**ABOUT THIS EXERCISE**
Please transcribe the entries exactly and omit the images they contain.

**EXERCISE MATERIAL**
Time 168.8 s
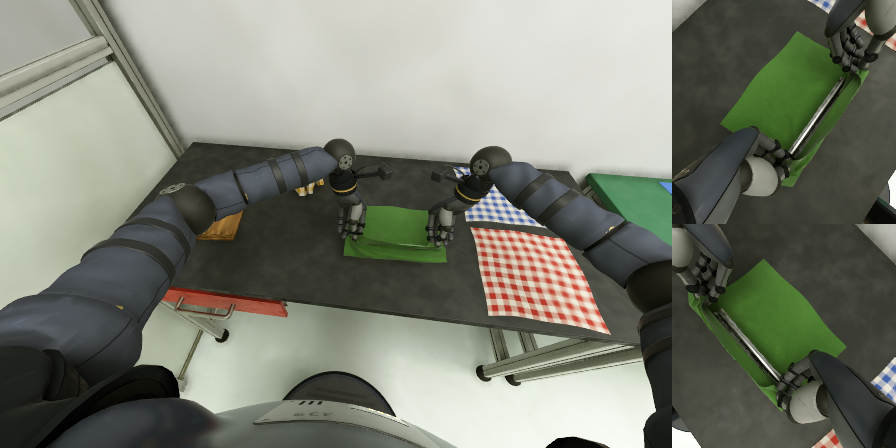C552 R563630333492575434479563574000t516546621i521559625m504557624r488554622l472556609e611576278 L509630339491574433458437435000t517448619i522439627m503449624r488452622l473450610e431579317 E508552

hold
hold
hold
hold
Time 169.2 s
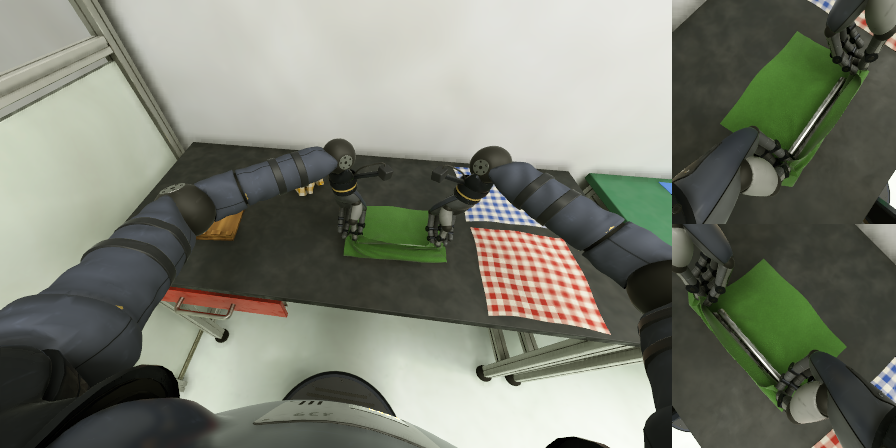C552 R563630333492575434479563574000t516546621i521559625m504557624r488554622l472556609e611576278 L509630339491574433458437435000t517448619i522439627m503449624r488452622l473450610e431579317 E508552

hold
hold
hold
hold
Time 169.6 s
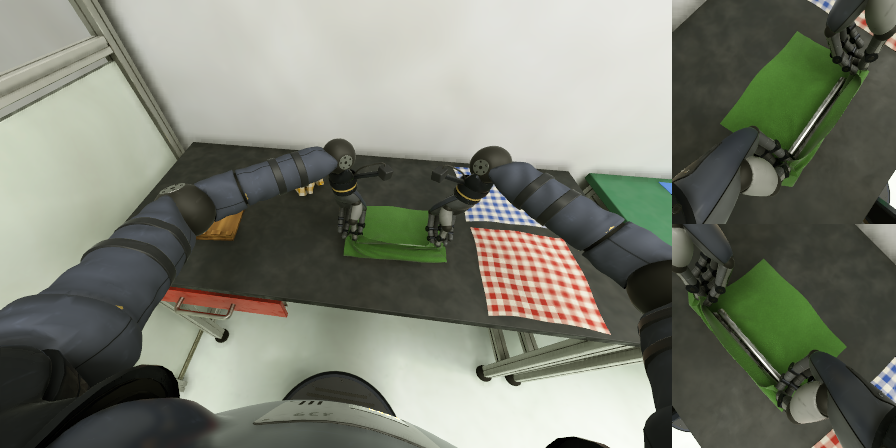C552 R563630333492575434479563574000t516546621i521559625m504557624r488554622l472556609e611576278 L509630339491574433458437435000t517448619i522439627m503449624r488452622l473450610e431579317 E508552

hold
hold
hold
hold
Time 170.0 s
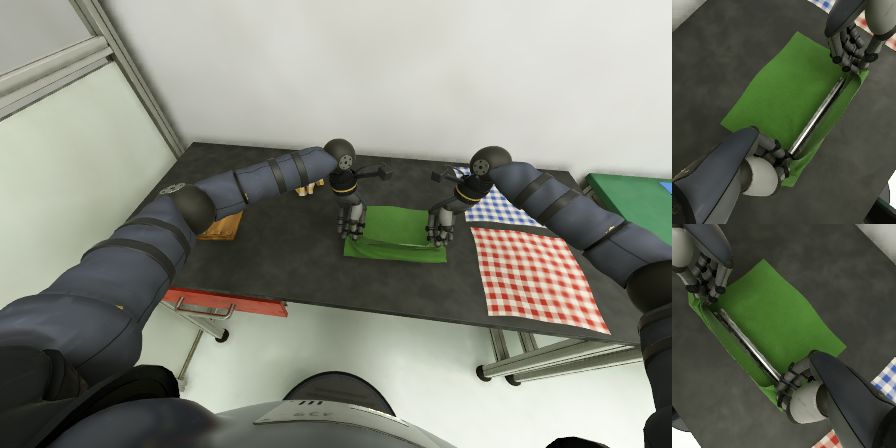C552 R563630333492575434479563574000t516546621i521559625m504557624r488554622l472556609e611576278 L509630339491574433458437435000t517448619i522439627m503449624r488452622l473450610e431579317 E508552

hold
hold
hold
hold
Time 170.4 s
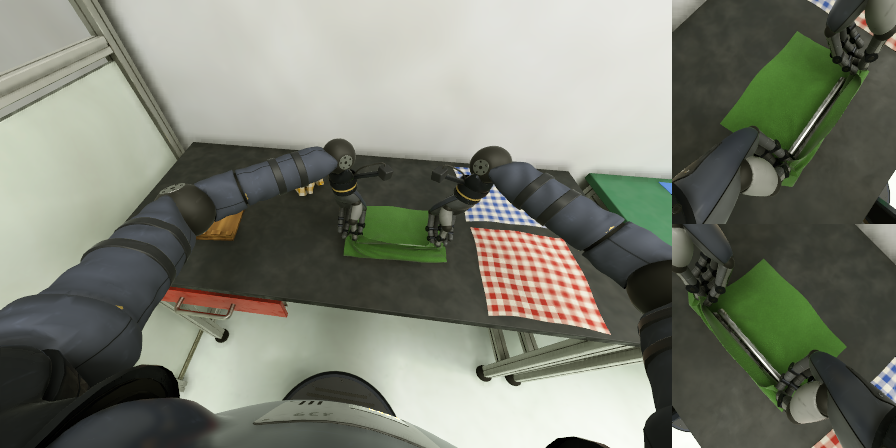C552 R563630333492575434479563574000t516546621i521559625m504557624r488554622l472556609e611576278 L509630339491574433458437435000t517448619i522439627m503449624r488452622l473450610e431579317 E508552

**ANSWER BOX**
Time 168.8 s
C552 R563630333492575434479563574000t516546621i521559625m504557624r488554622l472556609e611576278 L509630339491574433458437435000t517448619i522439627m503449624r488452622l473450610e431579317 E508552

hold
hold
hold
hold
Time 169.2 s
C552 R563630333492575434479563574000t516546621i521559625m504557624r488554622l472556609e611576278 L509630339491574433458437435000t517448619i522439627m503449624r488452622l473450610e431579317 E508552

hold
hold
hold
hold
Time 169.6 s
C552 R563630333492575434479563574000t516546621i521559625m504557624r488554622l472556609e611576278 L509630339491574433458437435000t517448619i522439627m503449624r488452622l473450610e431579317 E508552

hold
hold
hold
hold
Time 170.0 s
C552 R563630333492575434479563574000t516546621i521559625m504557624r488554622l472556609e611576278 L509630339491574433458437435000t517448619i522439627m503449624r488452622l473450610e431579317 E508552

hold
hold
hold
hold
Time 170.4 s
C552 R563630333492575434479563574000t516546621i521559625m504557624r488554622l472556609e611576278 L509630339491574433458437435000t517448619i522439627m503449624r488452622l473450610e431579317 E508552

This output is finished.